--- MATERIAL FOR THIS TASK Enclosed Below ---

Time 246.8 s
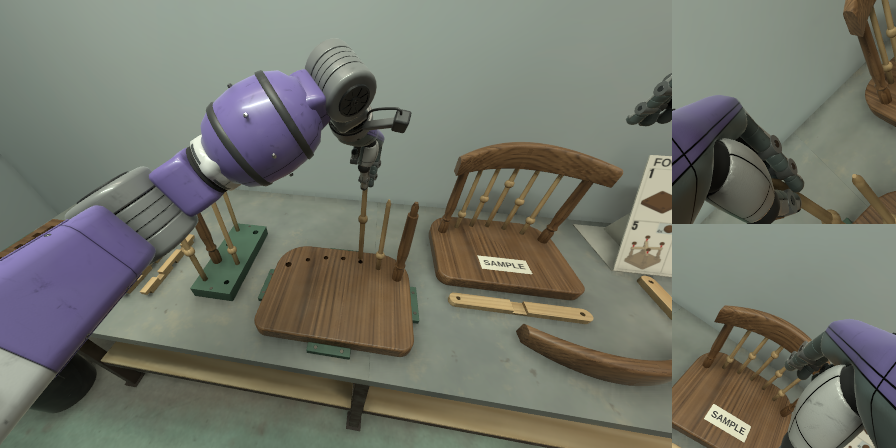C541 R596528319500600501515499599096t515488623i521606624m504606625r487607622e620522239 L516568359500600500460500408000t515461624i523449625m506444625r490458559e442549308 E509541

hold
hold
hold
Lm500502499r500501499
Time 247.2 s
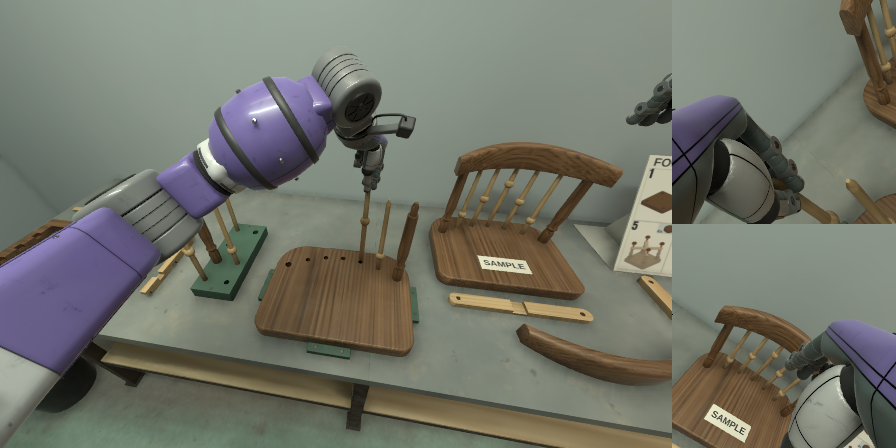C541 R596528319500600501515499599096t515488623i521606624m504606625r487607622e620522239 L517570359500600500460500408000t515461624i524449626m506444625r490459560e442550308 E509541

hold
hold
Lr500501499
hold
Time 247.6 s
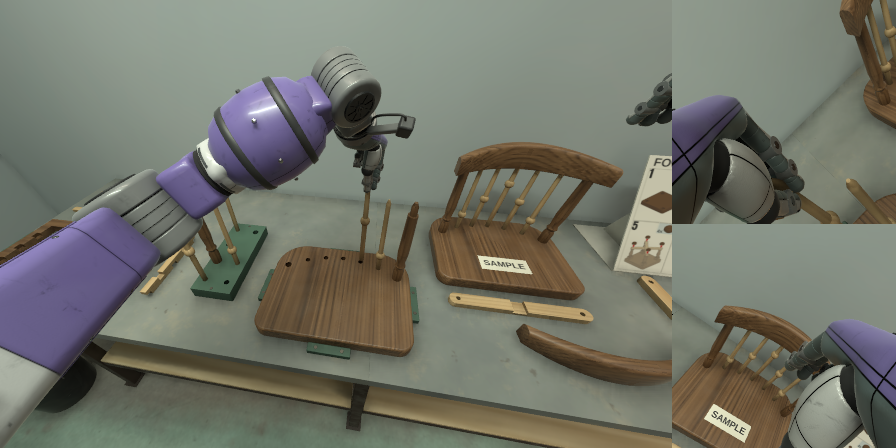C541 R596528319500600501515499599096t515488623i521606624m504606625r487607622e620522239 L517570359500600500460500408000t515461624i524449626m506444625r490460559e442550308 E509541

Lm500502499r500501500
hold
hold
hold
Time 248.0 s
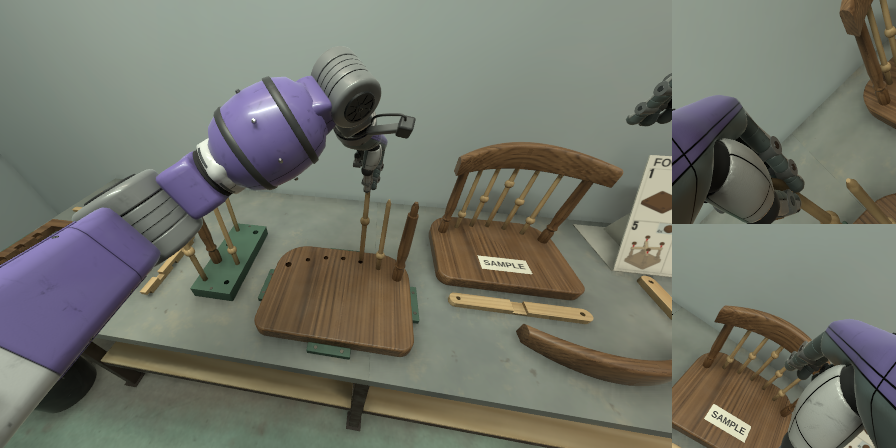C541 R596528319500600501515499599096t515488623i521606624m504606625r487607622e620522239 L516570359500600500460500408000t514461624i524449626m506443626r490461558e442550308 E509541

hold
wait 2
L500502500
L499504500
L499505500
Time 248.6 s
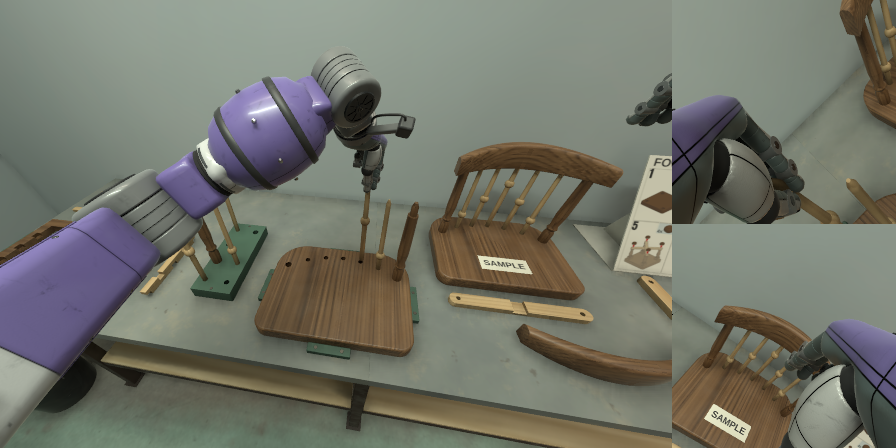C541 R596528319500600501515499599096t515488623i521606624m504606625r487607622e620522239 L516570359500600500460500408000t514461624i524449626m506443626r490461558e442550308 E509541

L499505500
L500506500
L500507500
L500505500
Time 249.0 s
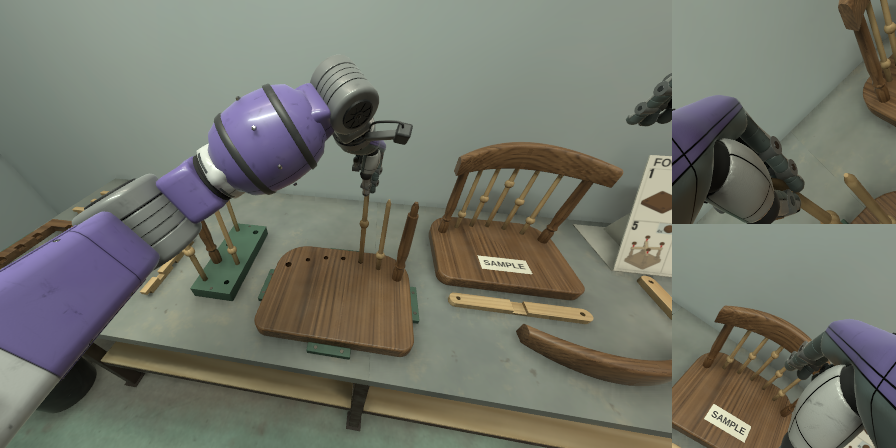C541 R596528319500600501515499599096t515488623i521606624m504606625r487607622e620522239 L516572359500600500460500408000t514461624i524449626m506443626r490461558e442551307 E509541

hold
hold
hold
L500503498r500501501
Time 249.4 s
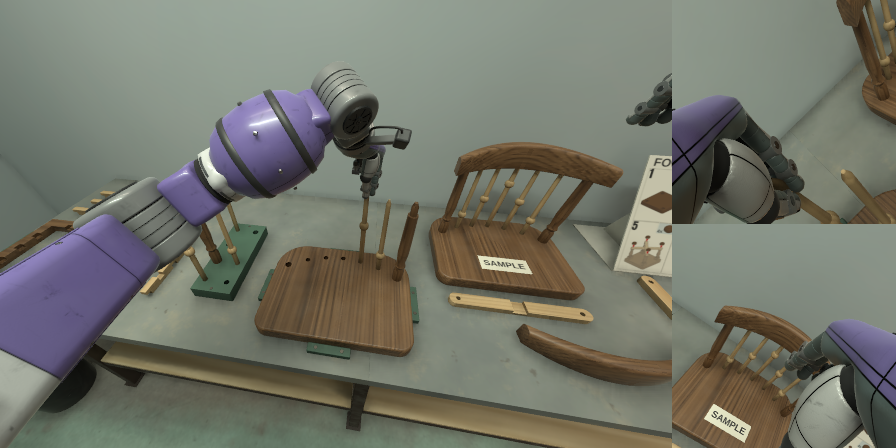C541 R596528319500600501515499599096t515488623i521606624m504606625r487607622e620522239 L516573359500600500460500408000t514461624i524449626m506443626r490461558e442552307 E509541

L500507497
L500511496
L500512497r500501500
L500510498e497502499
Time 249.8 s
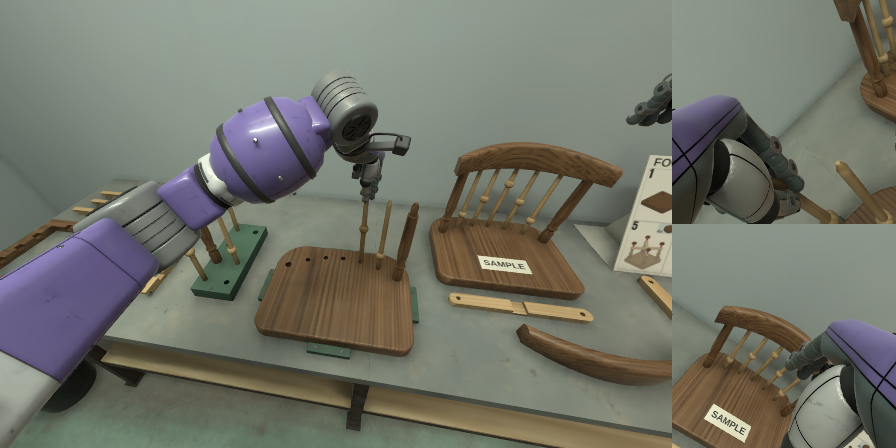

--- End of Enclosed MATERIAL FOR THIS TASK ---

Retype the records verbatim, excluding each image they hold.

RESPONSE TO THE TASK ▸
Time 246.8 s
C541 R596528319500600501515499599096t515488623i521606624m504606625r487607622e620522239 L516568359500600500460500408000t515461624i523449625m506444625r490458559e442549308 E509541

hold
hold
hold
Lm500502499r500501499
Time 247.2 s
C541 R596528319500600501515499599096t515488623i521606624m504606625r487607622e620522239 L517570359500600500460500408000t515461624i524449626m506444625r490459560e442550308 E509541

hold
hold
Lr500501499
hold
Time 247.6 s
C541 R596528319500600501515499599096t515488623i521606624m504606625r487607622e620522239 L517570359500600500460500408000t515461624i524449626m506444625r490460559e442550308 E509541

Lm500502499r500501500
hold
hold
hold
Time 248.0 s
C541 R596528319500600501515499599096t515488623i521606624m504606625r487607622e620522239 L516570359500600500460500408000t514461624i524449626m506443626r490461558e442550308 E509541

hold
wait 2
L500502500
L499504500
L499505500
Time 248.6 s
C541 R596528319500600501515499599096t515488623i521606624m504606625r487607622e620522239 L516570359500600500460500408000t514461624i524449626m506443626r490461558e442550308 E509541

L499505500
L500506500
L500507500
L500505500
Time 249.0 s
C541 R596528319500600501515499599096t515488623i521606624m504606625r487607622e620522239 L516572359500600500460500408000t514461624i524449626m506443626r490461558e442551307 E509541

hold
hold
hold
L500503498r500501501
Time 249.4 s
C541 R596528319500600501515499599096t515488623i521606624m504606625r487607622e620522239 L516573359500600500460500408000t514461624i524449626m506443626r490461558e442552307 E509541

L500507497
L500511496
L500512497r500501500
L500510498e497502499
Time 249.8 s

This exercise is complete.